IT appears even something as seemingly innocent as family friendly video game Pokémon Go is not safe from the antagonistic ire of the Westboro Baptist Church.

In the game - which surpassed the dating app Tinder in most daily active users and is on its way to overtaking Twitter - users wander about their locales, visiting tagged landmarks to find Pokémon of their own.

One user noticed that the Westboro Baptist Church, based in Topeka, Kansas, was tagged as a "gym" - or a location where Pokémon trainers can claim as their own.
 

In this instance, the trainer called "Pinknose" claimed the church - notorious for its vicious protests against the LGBTQ community - for a pink "clefairy" named LoveisLove.

The church responded to the stunt via Twitter, employing images from Pokémon to spread its anti-LGBTQ message.

"We recruited Jigglypuff to deal with the sodomite loveislove Clefairy for us," the WBC tweeted.

 

Church elder Steve Drain told USA Today that the church uses whatever tools they can to get their message across - even if that instrument may be a false idol.

"We try to speak whatever language is being spoken," Drain said.

"This little church, as despised and vilified as we are, the location of this church will be memorialised throughout eternity," he added. "We're willing by God's grace to say that homosexuality is wrong, and that's what we've been known for, even though we preach the whole counsel of God."
 


Nonetheless, the church still condemned the game on its Twitter page.
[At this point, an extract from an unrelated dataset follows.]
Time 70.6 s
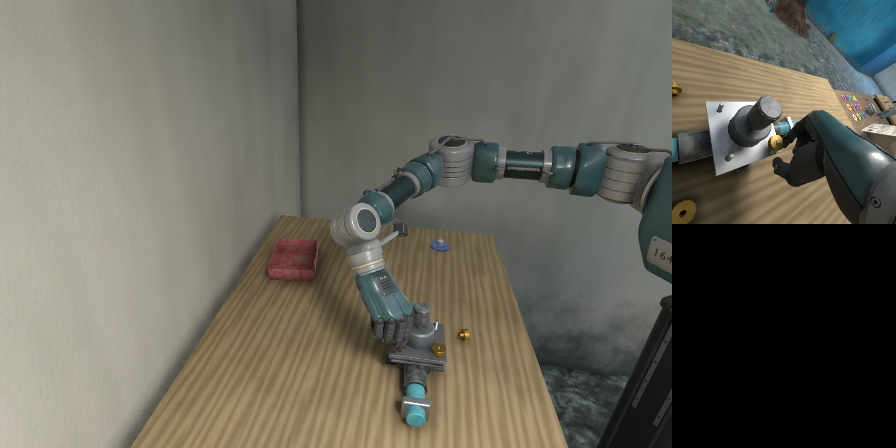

"EVERYTHING, real or virtual, enables proud sin in america," the church wrote. "That's a sign of DOOM! #PokemonGo."

The Southern Poverty Law Center lists the WBC on its list of extremist groups.
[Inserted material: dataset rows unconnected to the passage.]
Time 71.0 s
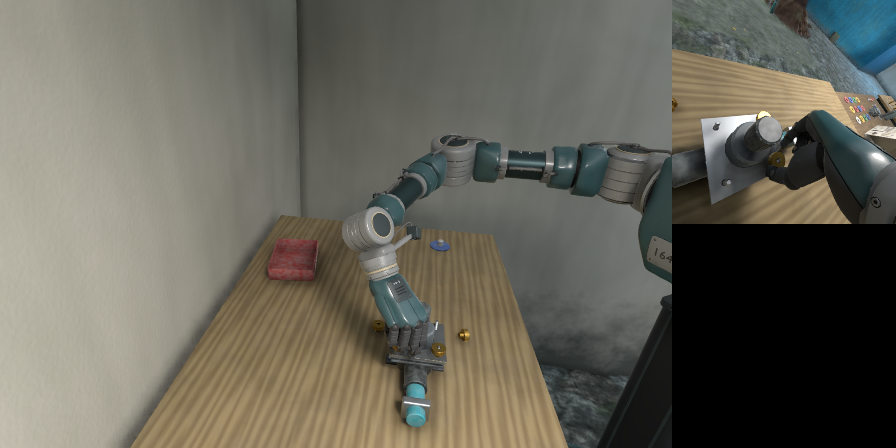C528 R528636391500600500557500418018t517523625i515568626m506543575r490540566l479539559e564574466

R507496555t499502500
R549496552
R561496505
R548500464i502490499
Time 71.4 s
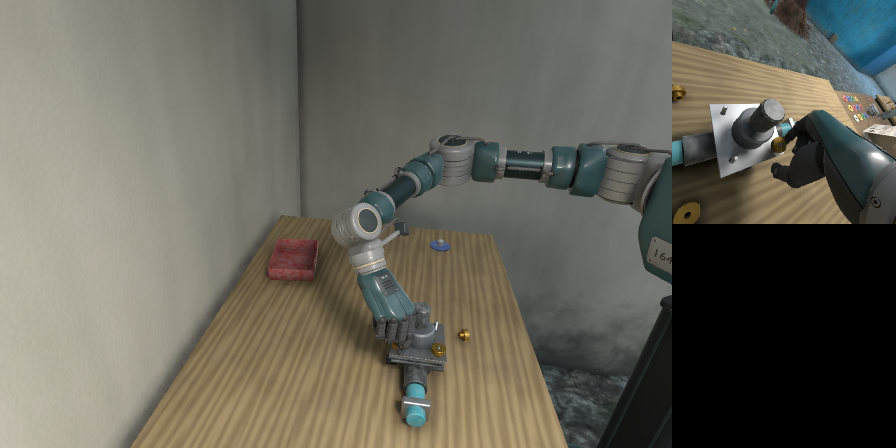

"Westboro Baptist Church is arguably the most obnoxious and rabid hate group in America," the SPLC profile of the church reads.

They add: "According to the group, America has damned itself through its tolerance of homosexuality, and God is punishing the country by inflicting tragedies on its citizens."

Most recently, the group planned to protest the funerals of victims of the mass shooting at an LGBTQ nightclub in Orlando.

Their efforts were blocked, however, when a group of counter-protesters donned in massive angel wings blocked the picketers from the view of mourning families.